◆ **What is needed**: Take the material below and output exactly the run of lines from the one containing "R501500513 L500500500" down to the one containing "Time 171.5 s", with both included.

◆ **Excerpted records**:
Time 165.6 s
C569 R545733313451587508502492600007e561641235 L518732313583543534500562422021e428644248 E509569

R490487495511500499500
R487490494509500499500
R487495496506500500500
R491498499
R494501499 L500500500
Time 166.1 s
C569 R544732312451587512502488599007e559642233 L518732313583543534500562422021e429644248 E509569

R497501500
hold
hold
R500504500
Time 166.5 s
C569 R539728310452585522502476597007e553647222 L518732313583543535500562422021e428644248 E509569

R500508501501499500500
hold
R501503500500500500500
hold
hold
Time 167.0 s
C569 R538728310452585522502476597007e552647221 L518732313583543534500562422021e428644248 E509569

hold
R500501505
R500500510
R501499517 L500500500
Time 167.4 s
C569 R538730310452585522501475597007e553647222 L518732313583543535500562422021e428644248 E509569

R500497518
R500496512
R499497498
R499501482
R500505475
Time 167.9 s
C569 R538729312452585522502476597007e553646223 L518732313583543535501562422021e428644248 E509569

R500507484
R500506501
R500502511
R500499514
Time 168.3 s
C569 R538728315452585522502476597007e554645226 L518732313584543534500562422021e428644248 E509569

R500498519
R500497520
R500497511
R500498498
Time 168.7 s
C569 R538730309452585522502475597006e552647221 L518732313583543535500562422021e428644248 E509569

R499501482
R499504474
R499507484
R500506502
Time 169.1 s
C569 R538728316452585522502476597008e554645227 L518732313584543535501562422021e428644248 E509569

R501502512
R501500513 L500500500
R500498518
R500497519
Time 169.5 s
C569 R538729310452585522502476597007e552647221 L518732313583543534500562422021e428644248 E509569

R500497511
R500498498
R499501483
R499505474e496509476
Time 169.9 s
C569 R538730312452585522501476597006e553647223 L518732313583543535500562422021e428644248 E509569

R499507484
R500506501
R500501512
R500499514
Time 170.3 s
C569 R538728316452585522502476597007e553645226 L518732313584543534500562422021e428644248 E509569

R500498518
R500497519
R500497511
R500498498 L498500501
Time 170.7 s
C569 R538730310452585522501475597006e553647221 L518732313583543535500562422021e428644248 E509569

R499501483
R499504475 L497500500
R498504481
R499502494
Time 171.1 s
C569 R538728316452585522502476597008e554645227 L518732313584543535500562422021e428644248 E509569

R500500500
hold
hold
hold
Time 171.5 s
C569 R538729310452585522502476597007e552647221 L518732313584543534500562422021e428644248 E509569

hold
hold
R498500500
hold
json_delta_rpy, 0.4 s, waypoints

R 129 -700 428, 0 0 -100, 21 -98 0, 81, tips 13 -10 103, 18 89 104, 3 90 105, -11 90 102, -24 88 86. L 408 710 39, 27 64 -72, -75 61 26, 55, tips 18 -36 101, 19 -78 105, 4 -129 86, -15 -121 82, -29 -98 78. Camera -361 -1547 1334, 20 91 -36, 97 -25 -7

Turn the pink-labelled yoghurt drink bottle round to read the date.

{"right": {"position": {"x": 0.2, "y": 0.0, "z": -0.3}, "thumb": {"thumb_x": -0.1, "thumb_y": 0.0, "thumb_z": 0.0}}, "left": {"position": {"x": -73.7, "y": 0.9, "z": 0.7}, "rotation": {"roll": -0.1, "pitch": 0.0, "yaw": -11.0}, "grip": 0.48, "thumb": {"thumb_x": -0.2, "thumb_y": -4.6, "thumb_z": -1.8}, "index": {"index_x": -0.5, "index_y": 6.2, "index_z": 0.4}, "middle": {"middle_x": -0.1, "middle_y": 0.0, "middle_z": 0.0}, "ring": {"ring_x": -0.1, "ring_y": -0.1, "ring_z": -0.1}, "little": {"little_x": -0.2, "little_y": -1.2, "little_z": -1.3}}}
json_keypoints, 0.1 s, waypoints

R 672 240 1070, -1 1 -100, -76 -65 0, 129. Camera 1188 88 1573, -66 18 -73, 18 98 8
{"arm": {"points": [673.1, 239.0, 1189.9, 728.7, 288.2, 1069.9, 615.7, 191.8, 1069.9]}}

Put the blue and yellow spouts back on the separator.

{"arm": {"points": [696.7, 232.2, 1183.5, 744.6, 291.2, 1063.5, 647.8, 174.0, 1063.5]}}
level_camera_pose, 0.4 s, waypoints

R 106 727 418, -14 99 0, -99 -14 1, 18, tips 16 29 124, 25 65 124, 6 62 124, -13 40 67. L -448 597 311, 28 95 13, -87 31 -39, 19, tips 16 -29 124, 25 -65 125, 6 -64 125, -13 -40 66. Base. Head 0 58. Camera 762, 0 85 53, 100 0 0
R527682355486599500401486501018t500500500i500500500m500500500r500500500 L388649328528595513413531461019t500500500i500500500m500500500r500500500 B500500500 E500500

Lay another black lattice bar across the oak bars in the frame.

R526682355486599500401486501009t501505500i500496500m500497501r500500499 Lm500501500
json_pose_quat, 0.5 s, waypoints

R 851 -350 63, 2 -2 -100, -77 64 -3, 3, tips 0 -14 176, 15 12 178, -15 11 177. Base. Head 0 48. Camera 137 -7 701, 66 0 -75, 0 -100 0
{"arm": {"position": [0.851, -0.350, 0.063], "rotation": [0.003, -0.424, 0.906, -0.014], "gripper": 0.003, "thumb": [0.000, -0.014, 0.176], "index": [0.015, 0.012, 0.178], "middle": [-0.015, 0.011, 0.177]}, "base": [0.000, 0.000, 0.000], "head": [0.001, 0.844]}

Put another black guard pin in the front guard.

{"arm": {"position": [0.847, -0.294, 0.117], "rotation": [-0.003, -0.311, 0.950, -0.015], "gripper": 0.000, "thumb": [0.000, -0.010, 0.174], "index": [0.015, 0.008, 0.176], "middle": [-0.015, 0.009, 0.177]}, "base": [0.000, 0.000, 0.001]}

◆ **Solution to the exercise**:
R501500513 L500500500
R500498518
R500497519
Time 169.5 s
C569 R538729310452585522502476597007e552647221 L518732313583543534500562422021e428644248 E509569

R500497511
R500498498
R499501483
R499505474e496509476
Time 169.9 s
C569 R538730312452585522501476597006e553647223 L518732313583543535500562422021e428644248 E509569

R499507484
R500506501
R500501512
R500499514
Time 170.3 s
C569 R538728316452585522502476597007e553645226 L518732313584543534500562422021e428644248 E509569

R500498518
R500497519
R500497511
R500498498 L498500501
Time 170.7 s
C569 R538730310452585522501475597006e553647221 L518732313583543535500562422021e428644248 E509569

R499501483
R499504475 L497500500
R498504481
R499502494
Time 171.1 s
C569 R538728316452585522502476597008e554645227 L518732313584543535500562422021e428644248 E509569

R500500500
hold
hold
hold
Time 171.5 s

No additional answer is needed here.